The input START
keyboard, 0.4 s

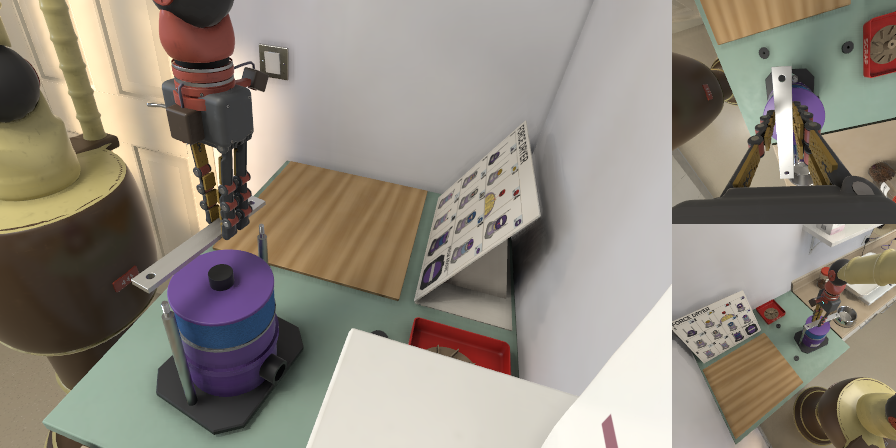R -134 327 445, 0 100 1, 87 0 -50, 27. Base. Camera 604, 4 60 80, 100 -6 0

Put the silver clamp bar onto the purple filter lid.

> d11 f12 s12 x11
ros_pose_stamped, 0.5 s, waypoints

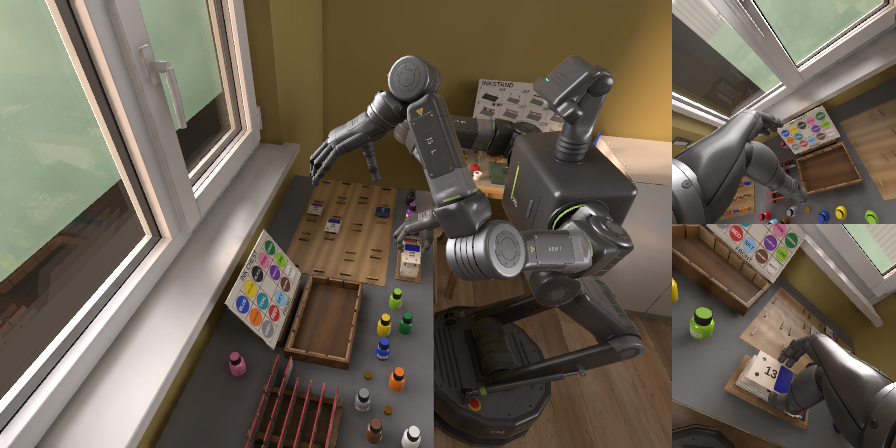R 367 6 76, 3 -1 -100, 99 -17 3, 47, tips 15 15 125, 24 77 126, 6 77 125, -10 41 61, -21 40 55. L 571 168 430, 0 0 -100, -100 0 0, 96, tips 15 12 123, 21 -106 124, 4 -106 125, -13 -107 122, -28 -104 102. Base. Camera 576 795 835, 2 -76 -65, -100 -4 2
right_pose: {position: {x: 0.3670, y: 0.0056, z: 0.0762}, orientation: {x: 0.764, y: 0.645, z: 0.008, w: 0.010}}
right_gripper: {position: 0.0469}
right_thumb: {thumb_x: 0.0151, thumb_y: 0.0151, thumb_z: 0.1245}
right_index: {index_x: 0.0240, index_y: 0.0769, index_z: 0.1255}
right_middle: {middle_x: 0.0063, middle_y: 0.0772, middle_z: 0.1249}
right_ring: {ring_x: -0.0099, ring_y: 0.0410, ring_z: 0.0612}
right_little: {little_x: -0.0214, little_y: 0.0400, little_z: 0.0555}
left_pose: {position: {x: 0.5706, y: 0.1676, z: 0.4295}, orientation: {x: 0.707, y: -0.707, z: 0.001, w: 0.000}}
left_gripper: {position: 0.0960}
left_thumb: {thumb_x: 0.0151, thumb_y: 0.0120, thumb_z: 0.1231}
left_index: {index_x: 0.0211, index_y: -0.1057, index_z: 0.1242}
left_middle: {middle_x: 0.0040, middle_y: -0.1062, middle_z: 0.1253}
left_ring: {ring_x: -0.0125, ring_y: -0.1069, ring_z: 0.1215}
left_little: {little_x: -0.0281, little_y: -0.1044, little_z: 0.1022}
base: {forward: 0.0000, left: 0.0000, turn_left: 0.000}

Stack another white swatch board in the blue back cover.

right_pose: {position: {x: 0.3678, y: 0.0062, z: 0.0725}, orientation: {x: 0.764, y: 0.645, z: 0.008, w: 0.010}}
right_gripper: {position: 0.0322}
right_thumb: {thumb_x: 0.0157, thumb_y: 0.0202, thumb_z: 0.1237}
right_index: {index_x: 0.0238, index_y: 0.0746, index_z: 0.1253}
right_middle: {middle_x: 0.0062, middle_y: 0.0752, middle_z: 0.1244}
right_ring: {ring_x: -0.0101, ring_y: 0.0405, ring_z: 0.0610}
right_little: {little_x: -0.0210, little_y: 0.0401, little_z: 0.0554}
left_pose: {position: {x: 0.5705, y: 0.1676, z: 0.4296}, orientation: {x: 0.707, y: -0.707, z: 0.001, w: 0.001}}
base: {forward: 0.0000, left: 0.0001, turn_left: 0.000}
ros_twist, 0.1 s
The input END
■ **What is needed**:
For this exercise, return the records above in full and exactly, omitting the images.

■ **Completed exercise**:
keyboard, 0.4 s

R -134 327 445, 0 100 1, 87 0 -50, 27. Base. Camera 604, 4 60 80, 100 -6 0

Put the silver clamp bar onto the purple filter lid.

> d11 f12 s12 x11
ros_pose_stamped, 0.5 s, waypoints

R 367 6 76, 3 -1 -100, 99 -17 3, 47, tips 15 15 125, 24 77 126, 6 77 125, -10 41 61, -21 40 55. L 571 168 430, 0 0 -100, -100 0 0, 96, tips 15 12 123, 21 -106 124, 4 -106 125, -13 -107 122, -28 -104 102. Base. Camera 576 795 835, 2 -76 -65, -100 -4 2
right_pose: {position: {x: 0.3670, y: 0.0056, z: 0.0762}, orientation: {x: 0.764, y: 0.645, z: 0.008, w: 0.010}}
right_gripper: {position: 0.0469}
right_thumb: {thumb_x: 0.0151, thumb_y: 0.0151, thumb_z: 0.1245}
right_index: {index_x: 0.0240, index_y: 0.0769, index_z: 0.1255}
right_middle: {middle_x: 0.0063, middle_y: 0.0772, middle_z: 0.1249}
right_ring: {ring_x: -0.0099, ring_y: 0.0410, ring_z: 0.0612}
right_little: {little_x: -0.0214, little_y: 0.0400, little_z: 0.0555}
left_pose: {position: {x: 0.5706, y: 0.1676, z: 0.4295}, orientation: {x: 0.707, y: -0.707, z: 0.001, w: 0.000}}
left_gripper: {position: 0.0960}
left_thumb: {thumb_x: 0.0151, thumb_y: 0.0120, thumb_z: 0.1231}
left_index: {index_x: 0.0211, index_y: -0.1057, index_z: 0.1242}
left_middle: {middle_x: 0.0040, middle_y: -0.1062, middle_z: 0.1253}
left_ring: {ring_x: -0.0125, ring_y: -0.1069, ring_z: 0.1215}
left_little: {little_x: -0.0281, little_y: -0.1044, little_z: 0.1022}
base: {forward: 0.0000, left: 0.0000, turn_left: 0.000}

Stack another white swatch board in the blue back cover.

right_pose: {position: {x: 0.3678, y: 0.0062, z: 0.0725}, orientation: {x: 0.764, y: 0.645, z: 0.008, w: 0.010}}
right_gripper: {position: 0.0322}
right_thumb: {thumb_x: 0.0157, thumb_y: 0.0202, thumb_z: 0.1237}
right_index: {index_x: 0.0238, index_y: 0.0746, index_z: 0.1253}
right_middle: {middle_x: 0.0062, middle_y: 0.0752, middle_z: 0.1244}
right_ring: {ring_x: -0.0101, ring_y: 0.0405, ring_z: 0.0610}
right_little: {little_x: -0.0210, little_y: 0.0401, little_z: 0.0554}
left_pose: {position: {x: 0.5705, y: 0.1676, z: 0.4296}, orientation: {x: 0.707, y: -0.707, z: 0.001, w: 0.001}}
base: {forward: 0.0000, left: 0.0001, turn_left: 0.000}
ros_twist, 0.1 s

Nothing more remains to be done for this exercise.